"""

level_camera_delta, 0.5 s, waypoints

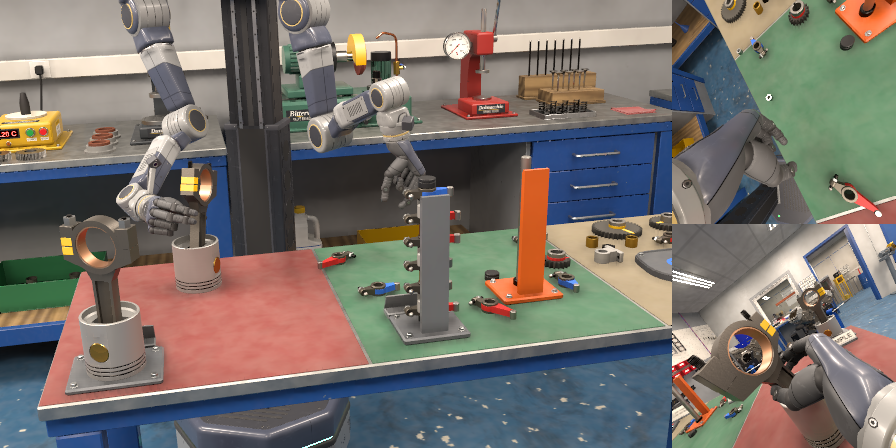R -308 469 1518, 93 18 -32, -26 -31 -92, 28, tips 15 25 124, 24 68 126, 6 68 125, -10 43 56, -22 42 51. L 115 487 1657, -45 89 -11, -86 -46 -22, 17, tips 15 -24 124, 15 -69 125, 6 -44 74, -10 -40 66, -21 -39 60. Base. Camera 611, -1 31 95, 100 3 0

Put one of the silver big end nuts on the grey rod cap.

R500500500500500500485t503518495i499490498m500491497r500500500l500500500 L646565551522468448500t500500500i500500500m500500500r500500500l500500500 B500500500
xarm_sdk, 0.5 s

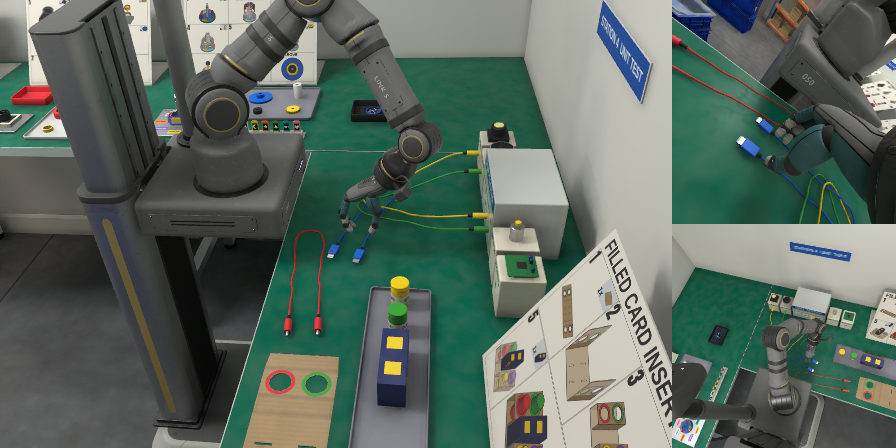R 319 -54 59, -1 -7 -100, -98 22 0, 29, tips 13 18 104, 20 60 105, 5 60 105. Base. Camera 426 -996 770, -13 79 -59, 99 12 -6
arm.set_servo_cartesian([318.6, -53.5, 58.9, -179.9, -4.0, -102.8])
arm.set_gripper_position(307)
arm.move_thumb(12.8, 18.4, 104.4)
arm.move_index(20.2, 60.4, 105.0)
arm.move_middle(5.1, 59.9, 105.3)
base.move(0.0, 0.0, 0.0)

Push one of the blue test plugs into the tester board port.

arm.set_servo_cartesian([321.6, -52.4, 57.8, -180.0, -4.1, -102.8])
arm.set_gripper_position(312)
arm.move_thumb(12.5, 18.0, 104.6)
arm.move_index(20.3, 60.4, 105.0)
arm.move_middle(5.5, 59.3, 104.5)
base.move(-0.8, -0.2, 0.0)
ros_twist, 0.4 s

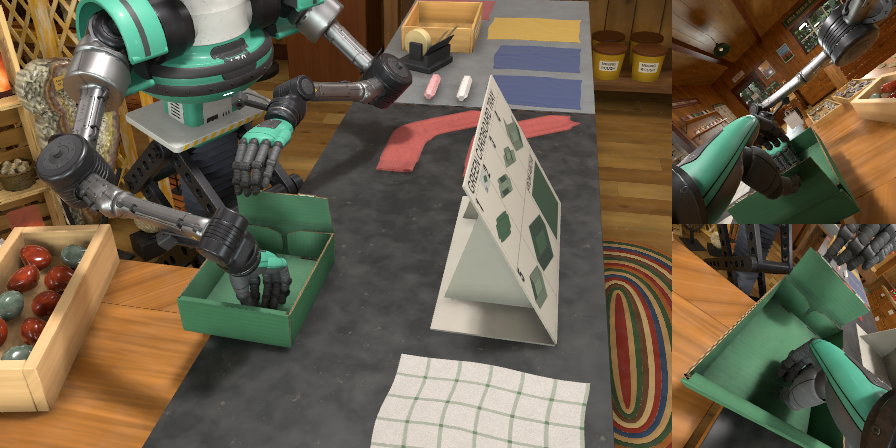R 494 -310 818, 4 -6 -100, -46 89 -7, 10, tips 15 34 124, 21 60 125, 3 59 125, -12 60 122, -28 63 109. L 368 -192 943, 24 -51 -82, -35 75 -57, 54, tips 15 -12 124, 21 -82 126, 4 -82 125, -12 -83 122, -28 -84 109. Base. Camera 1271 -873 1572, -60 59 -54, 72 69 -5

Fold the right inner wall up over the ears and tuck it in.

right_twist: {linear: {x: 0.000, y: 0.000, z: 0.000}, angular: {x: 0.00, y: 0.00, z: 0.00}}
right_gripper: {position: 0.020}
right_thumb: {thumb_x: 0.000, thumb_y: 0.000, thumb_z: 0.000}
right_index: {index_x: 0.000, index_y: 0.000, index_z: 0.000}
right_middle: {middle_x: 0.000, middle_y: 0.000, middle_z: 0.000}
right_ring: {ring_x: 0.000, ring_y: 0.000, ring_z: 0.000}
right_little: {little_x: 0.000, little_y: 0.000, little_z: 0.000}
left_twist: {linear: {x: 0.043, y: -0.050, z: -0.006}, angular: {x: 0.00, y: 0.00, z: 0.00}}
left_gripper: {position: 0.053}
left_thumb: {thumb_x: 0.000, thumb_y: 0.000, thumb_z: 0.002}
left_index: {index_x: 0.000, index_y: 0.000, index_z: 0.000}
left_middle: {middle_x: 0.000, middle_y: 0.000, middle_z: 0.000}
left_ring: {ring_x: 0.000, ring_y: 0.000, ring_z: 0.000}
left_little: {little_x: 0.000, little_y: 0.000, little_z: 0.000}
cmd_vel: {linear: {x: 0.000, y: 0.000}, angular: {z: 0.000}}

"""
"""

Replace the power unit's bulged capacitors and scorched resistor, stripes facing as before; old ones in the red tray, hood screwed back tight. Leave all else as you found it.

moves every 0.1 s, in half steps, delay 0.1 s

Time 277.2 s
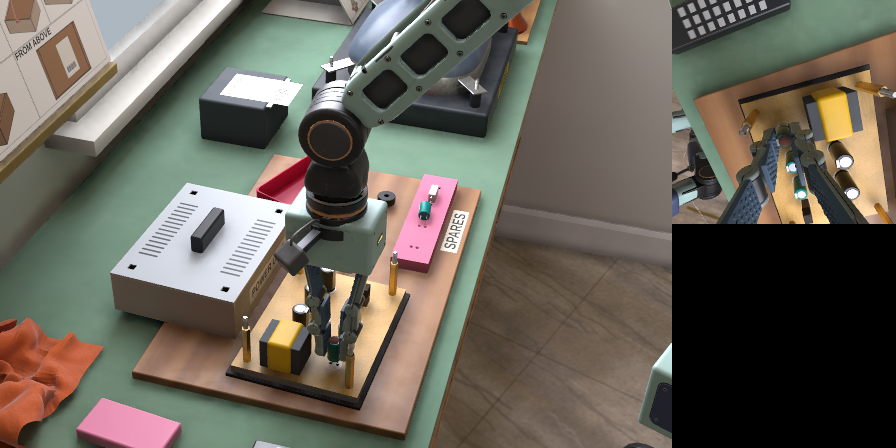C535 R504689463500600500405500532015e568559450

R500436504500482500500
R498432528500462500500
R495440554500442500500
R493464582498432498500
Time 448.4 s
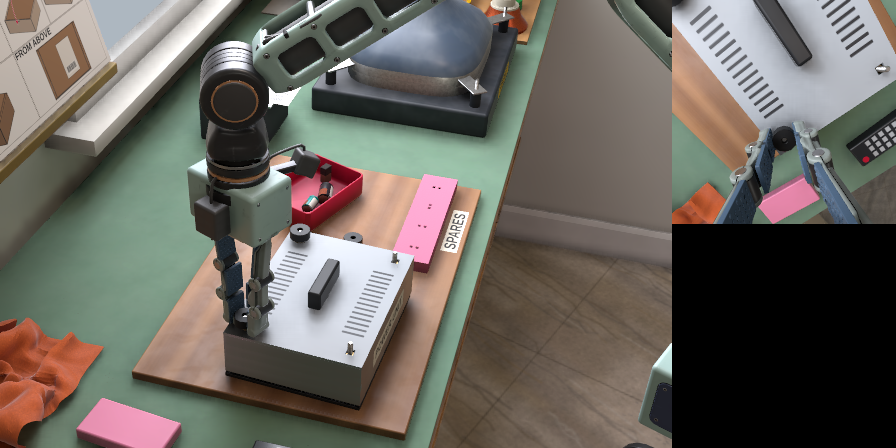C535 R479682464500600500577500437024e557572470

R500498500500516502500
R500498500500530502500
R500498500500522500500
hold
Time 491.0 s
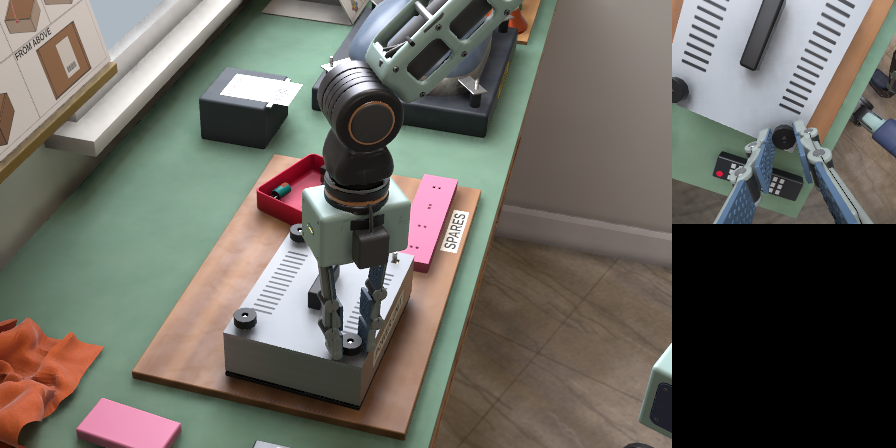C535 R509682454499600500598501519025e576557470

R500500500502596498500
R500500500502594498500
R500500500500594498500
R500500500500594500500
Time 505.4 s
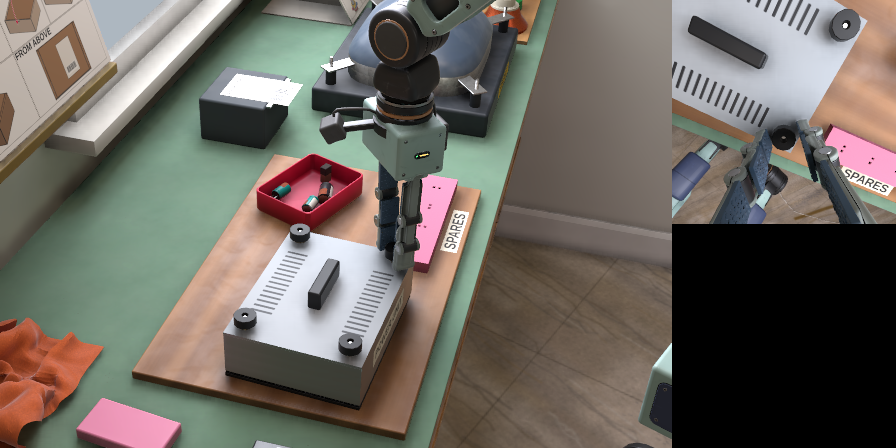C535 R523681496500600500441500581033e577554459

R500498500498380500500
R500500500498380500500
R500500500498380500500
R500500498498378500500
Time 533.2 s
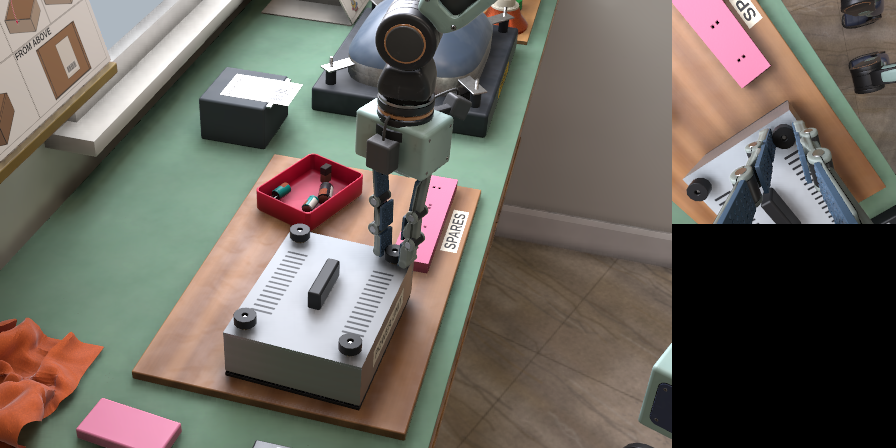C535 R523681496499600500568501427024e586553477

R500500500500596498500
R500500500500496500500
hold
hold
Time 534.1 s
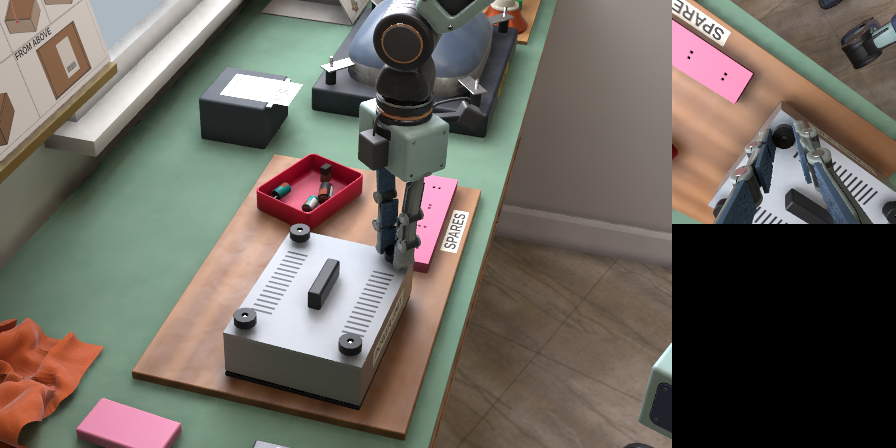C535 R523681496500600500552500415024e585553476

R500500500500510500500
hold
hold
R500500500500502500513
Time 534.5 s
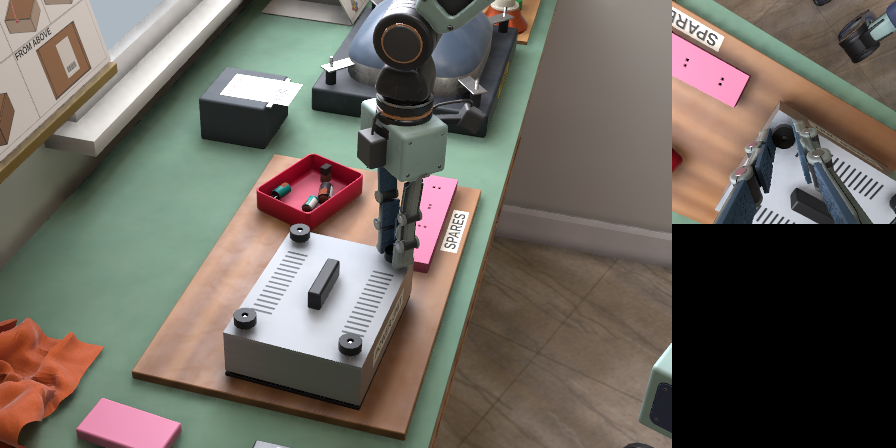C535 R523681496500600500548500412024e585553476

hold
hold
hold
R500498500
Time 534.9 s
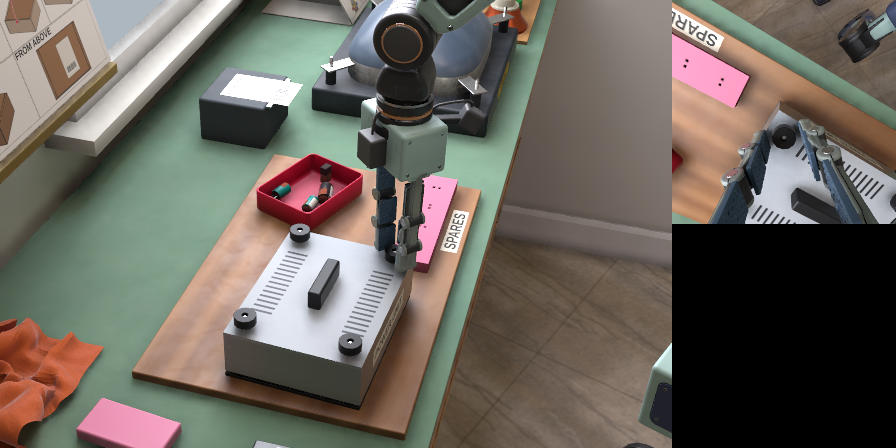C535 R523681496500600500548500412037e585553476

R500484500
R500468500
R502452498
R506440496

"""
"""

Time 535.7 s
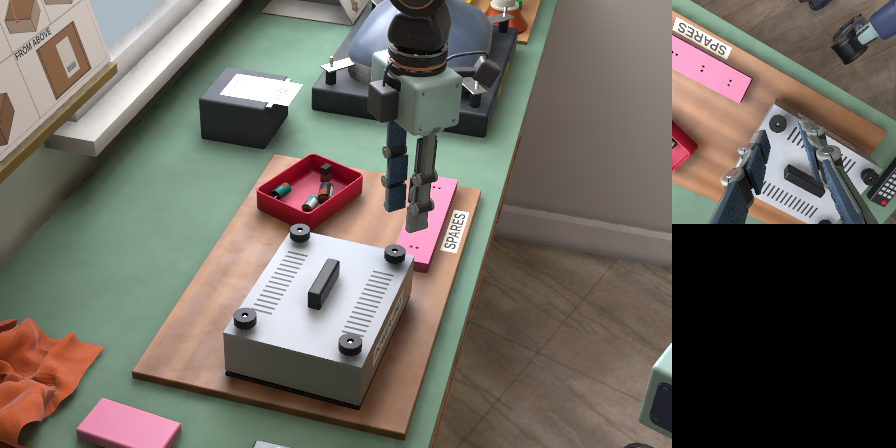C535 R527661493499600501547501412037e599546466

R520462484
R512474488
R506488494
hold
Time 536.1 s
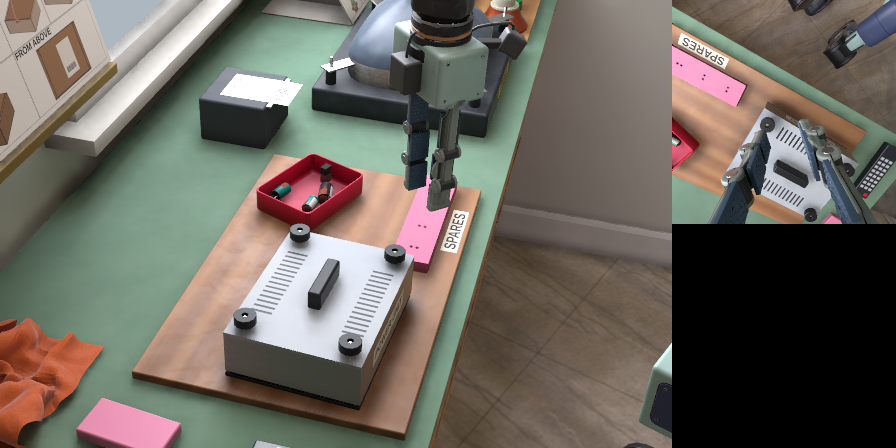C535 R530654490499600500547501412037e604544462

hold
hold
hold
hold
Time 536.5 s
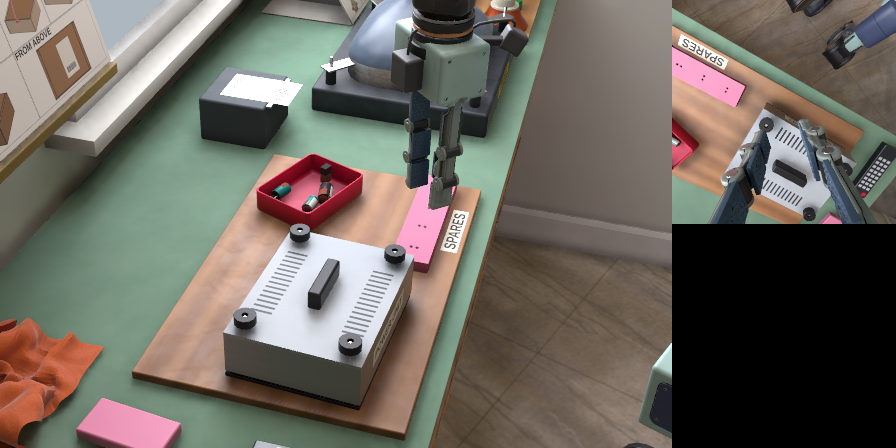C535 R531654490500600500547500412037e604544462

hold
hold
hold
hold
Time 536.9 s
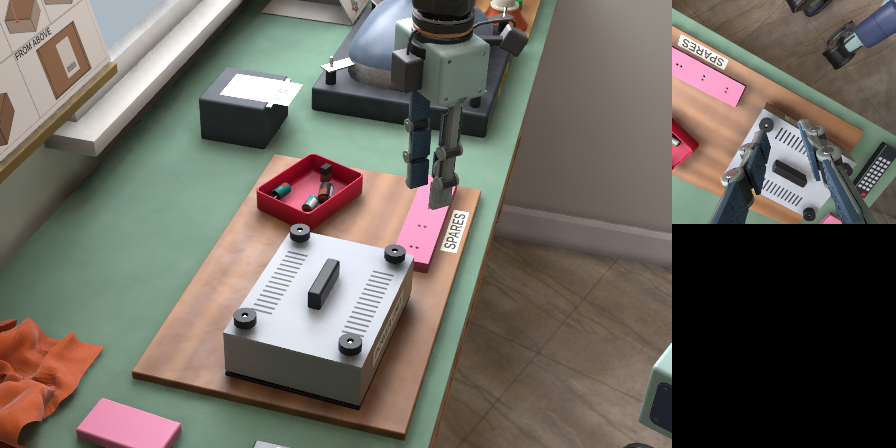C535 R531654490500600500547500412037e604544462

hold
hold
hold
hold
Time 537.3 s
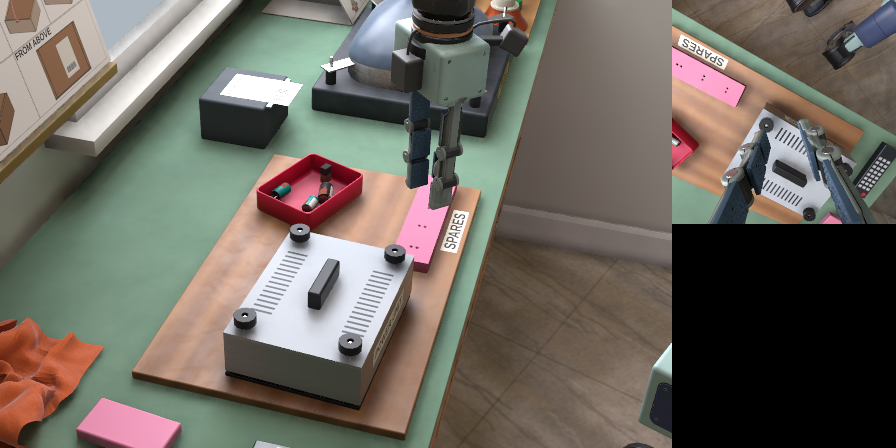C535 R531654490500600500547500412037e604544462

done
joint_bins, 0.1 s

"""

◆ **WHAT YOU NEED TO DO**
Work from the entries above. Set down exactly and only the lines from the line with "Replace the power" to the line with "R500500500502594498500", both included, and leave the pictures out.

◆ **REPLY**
Replace the power unit's bulged capacitors and scorched resistor, stripes facing as before; old ones in the red tray, hood screwed back tight. Leave all else as you found it.

moves every 0.1 s, in half steps, delay 0.1 s

Time 277.2 s
C535 R504689463500600500405500532015e568559450

R500436504500482500500
R498432528500462500500
R495440554500442500500
R493464582498432498500
Time 448.4 s
C535 R479682464500600500577500437024e557572470

R500498500500516502500
R500498500500530502500
R500498500500522500500
hold
Time 491.0 s
C535 R509682454499600500598501519025e576557470

R500500500502596498500
R500500500502594498500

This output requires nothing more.